Who is the CEO of PepsiCo, Inc.?
The CEO of PepsiCo, Inc. Is Ramon Laguarta. The company was founded in 1965.
What is PepsiCo, Inc.'s annual revenue?
PepsiCo, Inc. Reported approximately $93.9B in annual revenue. See the financials page for the full revenue history.
How does PepsiCo, Inc. Make money?
Strip away the branding and celebrity endorsements, and PepsiCo is fundamentally a logistics company that happens to sell chips and soda. That's not a criticism — it's the insight that explains why this business generates $93.9 billion in revenue while Coca-Cola, with arguably stronger global brand equity, generates far less. PepsiCo owns more of the physical value chain: the manufacturing plants,
What does PepsiCo, Inc. Do?
PepsiCo, Inc. Is one of the world's largest food and beverage companies, operating a portfolio that spans Pepsi, Mountain Dew, Gatorade, Lay's, Doritos, Cheetos, Tostitos, Quaker, Tropicana (divested 2022), and dozens of other brands across 200+ countries. Founded in 1965 through the merger of Pepsi-Cola and Frito-Lay, the company reported $93.9B in FY2025 revenue and $8.2B in net income. Q1 2026
When was PepsiCo, Inc. Founded?
PepsiCo, Inc. Was founded in 1965, by Merger of Pepsi-Cola and Frito-Lay, in Purchase, New York.

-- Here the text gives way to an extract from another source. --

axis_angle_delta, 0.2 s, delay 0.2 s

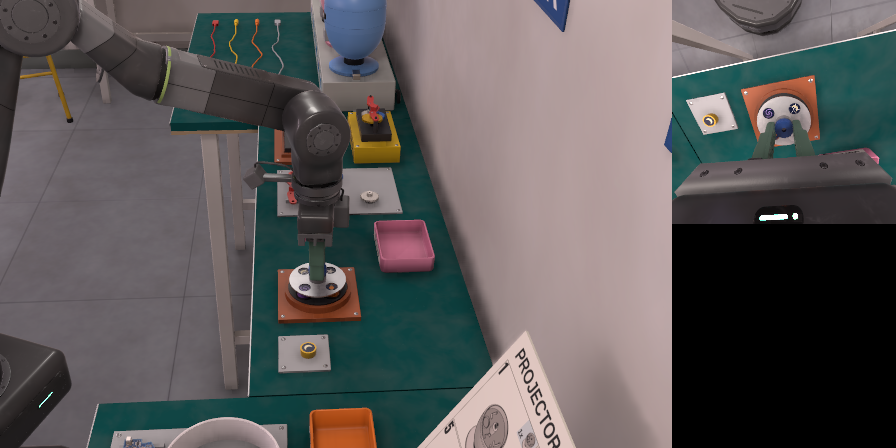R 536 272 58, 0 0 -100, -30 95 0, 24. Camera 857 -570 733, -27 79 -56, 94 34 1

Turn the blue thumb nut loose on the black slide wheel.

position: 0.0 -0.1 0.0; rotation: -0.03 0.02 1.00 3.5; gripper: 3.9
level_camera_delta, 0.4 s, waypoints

How does PepsiCo, Inc.'s revenue mix actually work?
PepsiCo, Inc. Earns through Beverages, Convenience foods, International franchise and distribution.

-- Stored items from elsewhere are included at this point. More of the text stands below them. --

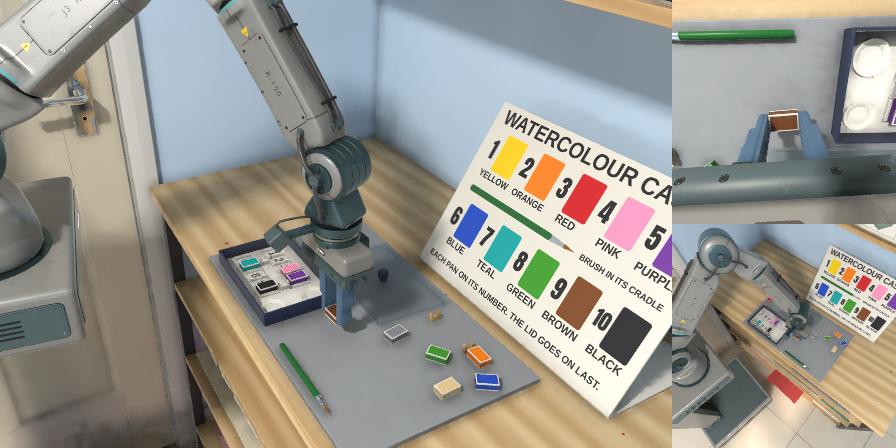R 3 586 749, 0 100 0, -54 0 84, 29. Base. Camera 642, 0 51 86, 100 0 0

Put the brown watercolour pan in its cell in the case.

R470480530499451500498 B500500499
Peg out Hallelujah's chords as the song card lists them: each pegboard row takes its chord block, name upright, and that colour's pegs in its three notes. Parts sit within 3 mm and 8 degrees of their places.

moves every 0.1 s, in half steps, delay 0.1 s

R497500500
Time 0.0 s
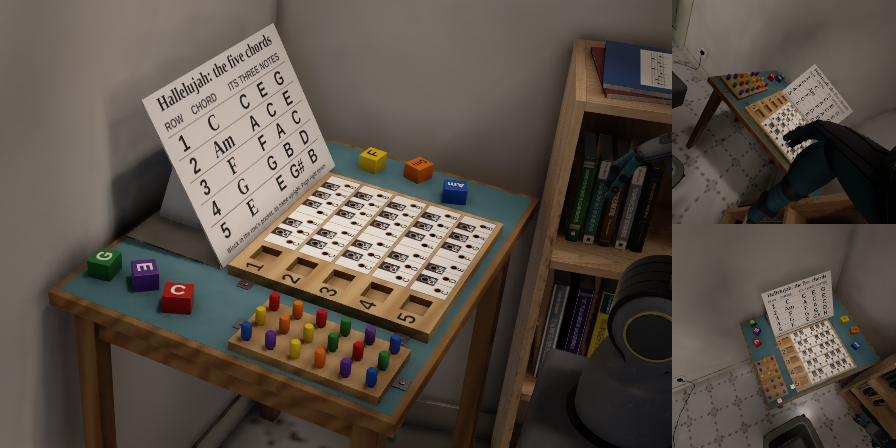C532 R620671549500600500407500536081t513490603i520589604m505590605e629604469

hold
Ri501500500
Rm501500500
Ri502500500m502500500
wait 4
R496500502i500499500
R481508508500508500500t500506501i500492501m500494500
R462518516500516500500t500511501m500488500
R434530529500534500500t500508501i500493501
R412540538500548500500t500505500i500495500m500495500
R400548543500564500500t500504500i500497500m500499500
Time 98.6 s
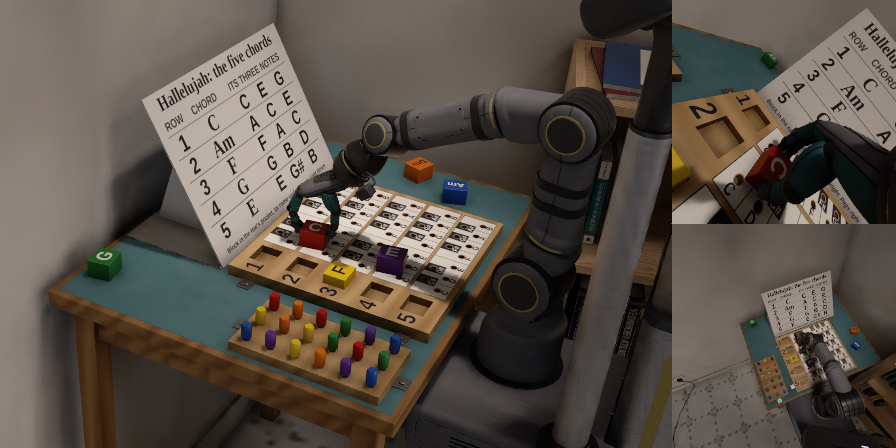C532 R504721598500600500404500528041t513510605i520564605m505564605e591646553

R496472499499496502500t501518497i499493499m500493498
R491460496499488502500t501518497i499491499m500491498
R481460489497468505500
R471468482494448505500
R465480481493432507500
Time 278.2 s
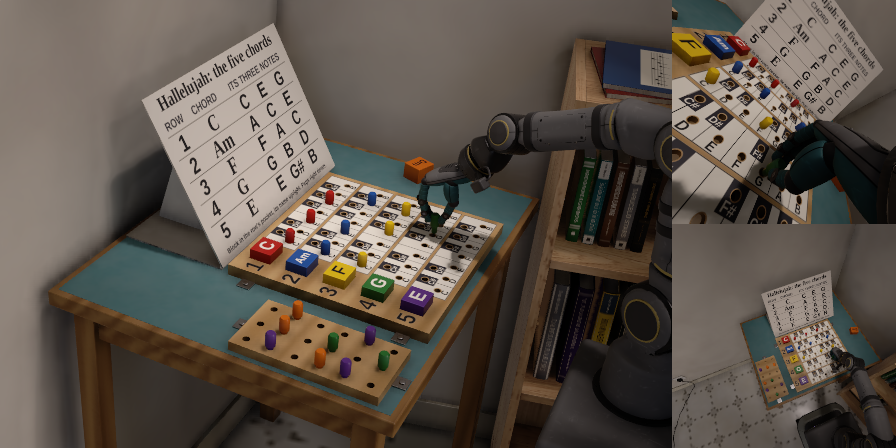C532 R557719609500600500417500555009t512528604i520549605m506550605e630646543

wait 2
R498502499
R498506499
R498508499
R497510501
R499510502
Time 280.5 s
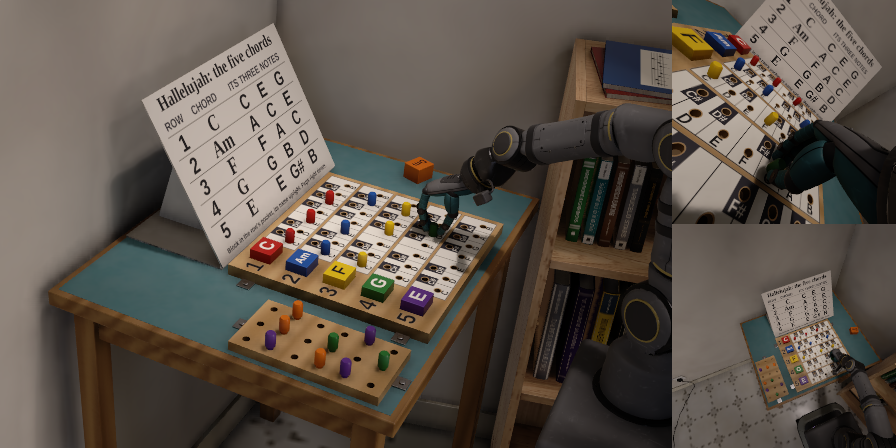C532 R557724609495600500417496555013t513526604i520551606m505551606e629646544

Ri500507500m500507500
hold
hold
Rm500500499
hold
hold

How did the Environmental Pollution Lawsuits case affect PepsiCo, Inc.?
PepsiCo faced lawsuits related to plastic pollution and environmental impact. Environmental groups identified the company as a major contributor to global waste. The issue gained global attention and regulatory scrutiny. Lawsuits focused on packaging practices and sustainability.

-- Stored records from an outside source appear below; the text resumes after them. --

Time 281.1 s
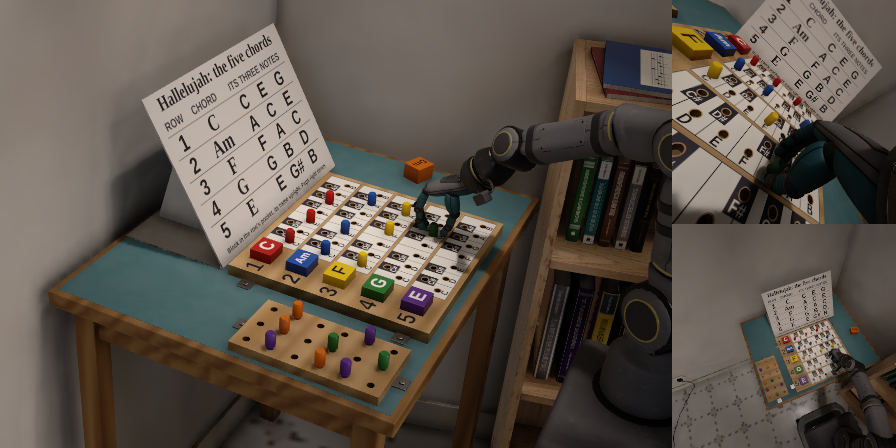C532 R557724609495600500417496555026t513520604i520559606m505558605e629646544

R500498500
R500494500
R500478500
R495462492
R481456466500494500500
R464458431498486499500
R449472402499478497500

What did PepsiCo, Inc. Learn from Over Diversification Strategy?
PepsiCo expanded into unrelated industries including restaurants and other ventures. The strategy diluted focus and resources. Some acquisitions underperformed. Integration challenges created inefficiencies. The company later reversed course through restructuring.
What strategic decision most shaped PepsiCo, Inc.'s current model?
PepsiCo's growth strategy is now less about adding categories for their own sake and more about making the existing portfolio work harder.
PepsiCo's first challenge is input-cost exposure at PepsiCo, Inc.?
PepsiCo's first challenge is input-cost exposure. Corn, potatoes, oats, sugar, sweeteners, cooking oils, aluminum, plastic resin, freight, fuel, and labor all flow through the income statement.
Which competitor pressure matters most for PepsiCo, Inc.?
PepsiCo, Inc. Is compared against the-coca-cola-company, mcdonalds-corporation, starbucks-corporation. PepsiCo competes across beverages, snacks, convenience, foodservice, and retail execution.
How should readers interpret $93.9B for PepsiCo, Inc.?
Start with $93.9B in FY2025, then read it beside margin quality, segment mix, and cash demands. PepsiCo's recent financial record shows a large consumer company moving from inflation-led pricing into a tougher volume-and-productivity phase.
PepsiCo, Inc.: PepsiCo, Inc.: Sources & References
- PepsiCo FY2025 Form 10-K (2026) [sec_filing]
- PepsiCo FY2025 earnings release (2026) [annual_report]
- Britannica PepsiCo history (2026) [credible_public_reporting]
- PepsiCo annual reports and proxy information [annual_report]
- PepsiCo SEC filings [annual_report]
- pepsico.com source [source_url]
- https://www.sec.gov/Archives/edgar/data/77476/000007747626000007/pep-20251227.
- https://investors.pepsico.com/docs/pepsico-5v9wci20/media/Files/investors/q4-2025-earnings-release.
- https://www.pepsico.com/newsroom/press-releases/2018/pepsico-completes-acquisition-of-sodastream-international-ltd
- https://www.pepsico.com/newsroom/press-releases/2010/pepsico-confirms-completion-of-mergers-with-its-two-largest-bottlers
- https://www.britannica.
- https://www.pepsico.
- https://data.sec.gov/api/xbrl/companyfacts/CIK0000077476.
Bottom Line
PepsiCo, Inc. Is a stable Food and beverages with $93.9B in annual revenue as of 2025. PepsiCo's advantage is its snacks-and-beverages portfolio, Frito-Lay scale, distribution reach, brand portfolio, and retailer relationships. The primary risk: The main exposures are commodity inflation, health regulation, private-label competition, currency movements, and changing consumer preferences.